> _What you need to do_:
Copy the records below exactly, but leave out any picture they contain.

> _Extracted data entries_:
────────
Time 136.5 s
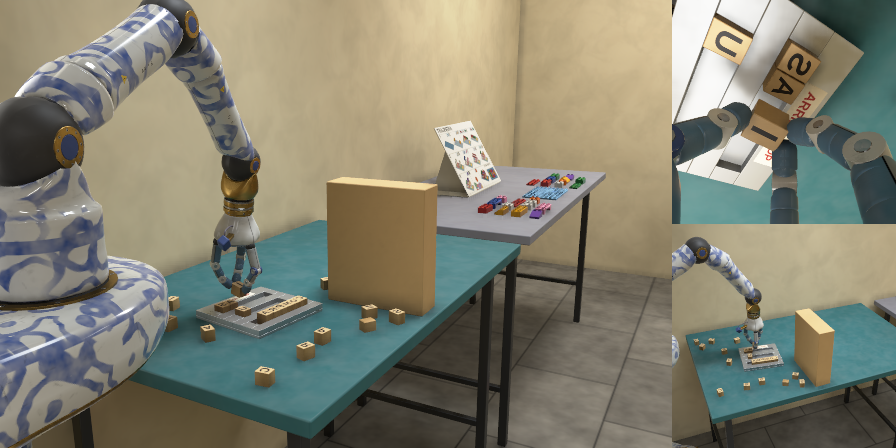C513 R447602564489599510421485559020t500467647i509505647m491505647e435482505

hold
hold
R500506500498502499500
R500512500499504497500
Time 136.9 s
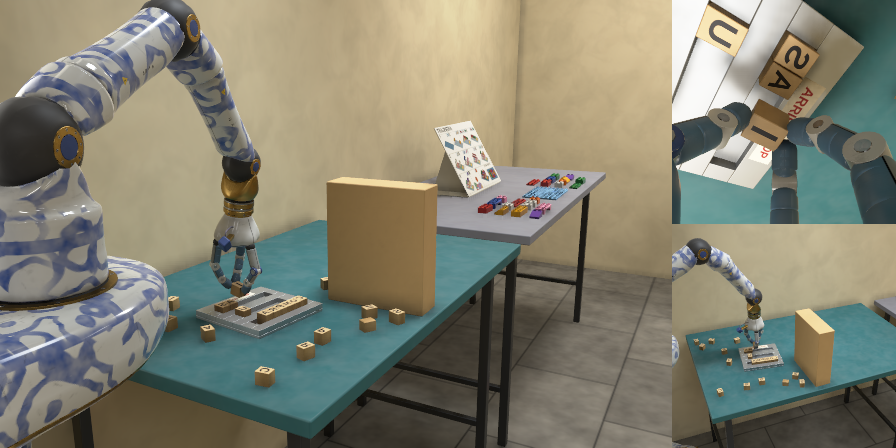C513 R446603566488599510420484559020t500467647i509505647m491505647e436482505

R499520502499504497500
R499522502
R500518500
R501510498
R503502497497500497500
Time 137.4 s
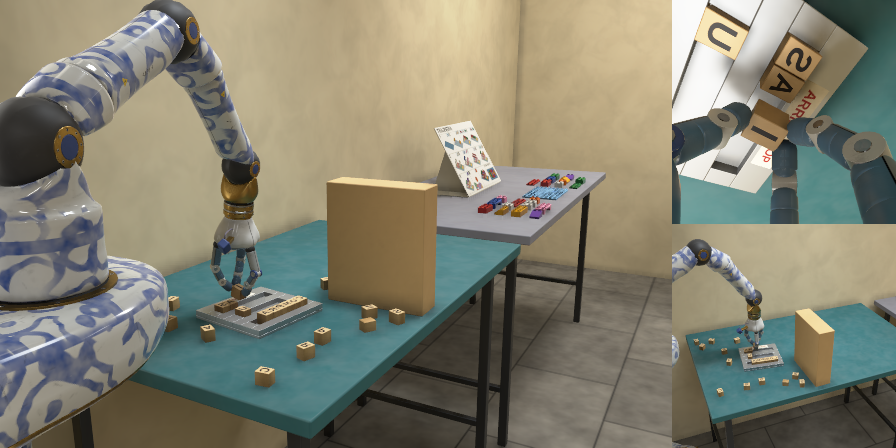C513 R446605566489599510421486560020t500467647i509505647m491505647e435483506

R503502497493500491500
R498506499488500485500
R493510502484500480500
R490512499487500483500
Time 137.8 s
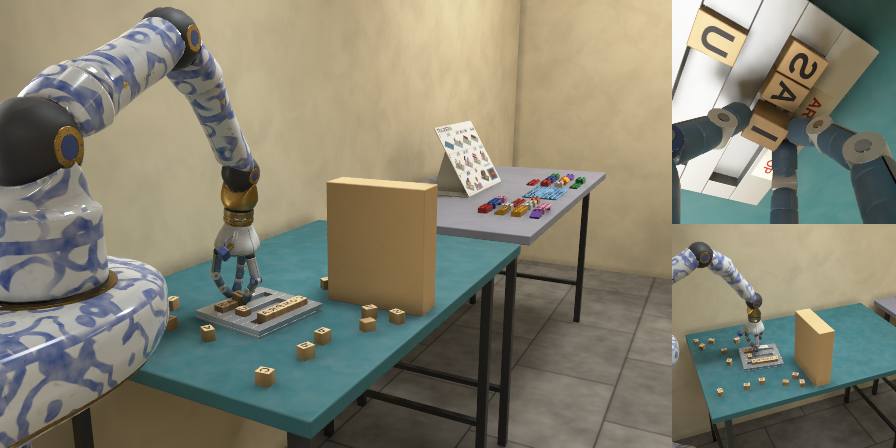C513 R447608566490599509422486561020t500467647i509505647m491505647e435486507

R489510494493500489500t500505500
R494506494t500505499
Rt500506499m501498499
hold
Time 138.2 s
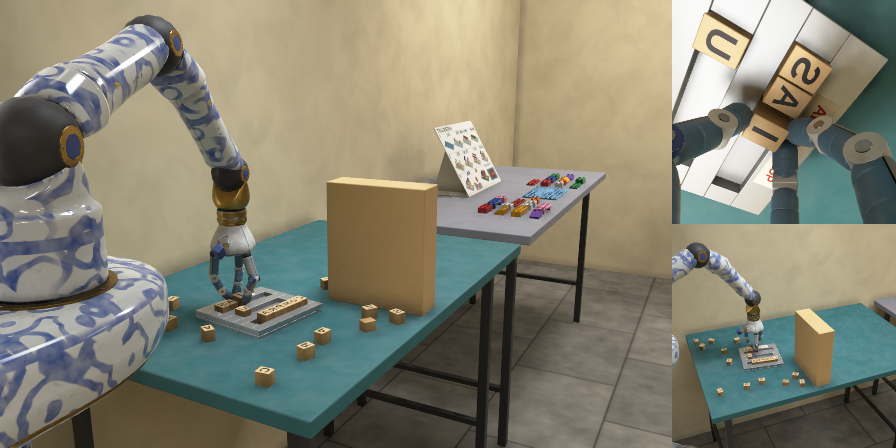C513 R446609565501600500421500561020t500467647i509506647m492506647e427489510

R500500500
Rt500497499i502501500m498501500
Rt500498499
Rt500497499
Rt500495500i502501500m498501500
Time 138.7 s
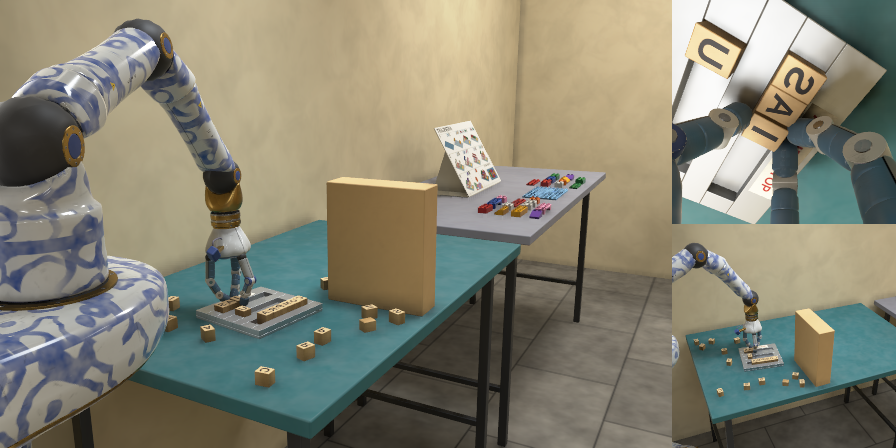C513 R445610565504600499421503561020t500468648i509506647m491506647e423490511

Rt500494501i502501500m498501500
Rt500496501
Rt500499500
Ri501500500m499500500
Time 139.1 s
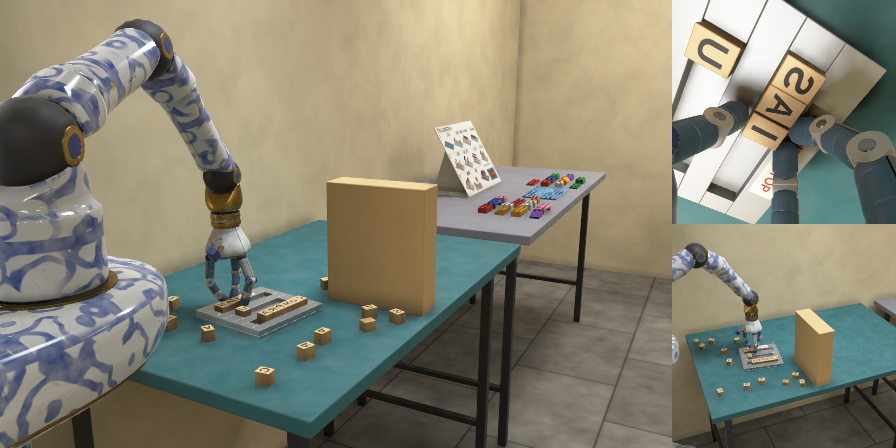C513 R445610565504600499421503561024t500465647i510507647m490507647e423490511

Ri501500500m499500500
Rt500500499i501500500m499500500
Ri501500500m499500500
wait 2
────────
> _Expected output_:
Time 136.5 s
C513 R447602564489599510421485559020t500467647i509505647m491505647e435482505

hold
hold
R500506500498502499500
R500512500499504497500
Time 136.9 s
C513 R446603566488599510420484559020t500467647i509505647m491505647e436482505

R499520502499504497500
R499522502
R500518500
R501510498
R503502497497500497500
Time 137.4 s
C513 R446605566489599510421486560020t500467647i509505647m491505647e435483506

R503502497493500491500
R498506499488500485500
R493510502484500480500
R490512499487500483500
Time 137.8 s
C513 R447608566490599509422486561020t500467647i509505647m491505647e435486507

R489510494493500489500t500505500
R494506494t500505499
Rt500506499m501498499
hold
Time 138.2 s
C513 R446609565501600500421500561020t500467647i509506647m492506647e427489510

R500500500
Rt500497499i502501500m498501500
Rt500498499
Rt500497499
Rt500495500i502501500m498501500
Time 138.7 s
C513 R445610565504600499421503561020t500468648i509506647m491506647e423490511

Rt500494501i502501500m498501500
Rt500496501
Rt500499500
Ri501500500m499500500
Time 139.1 s
C513 R445610565504600499421503561024t500465647i510507647m490507647e423490511

Ri501500500m499500500
Rt500500499i501500500m499500500
Ri501500500m499500500
wait 2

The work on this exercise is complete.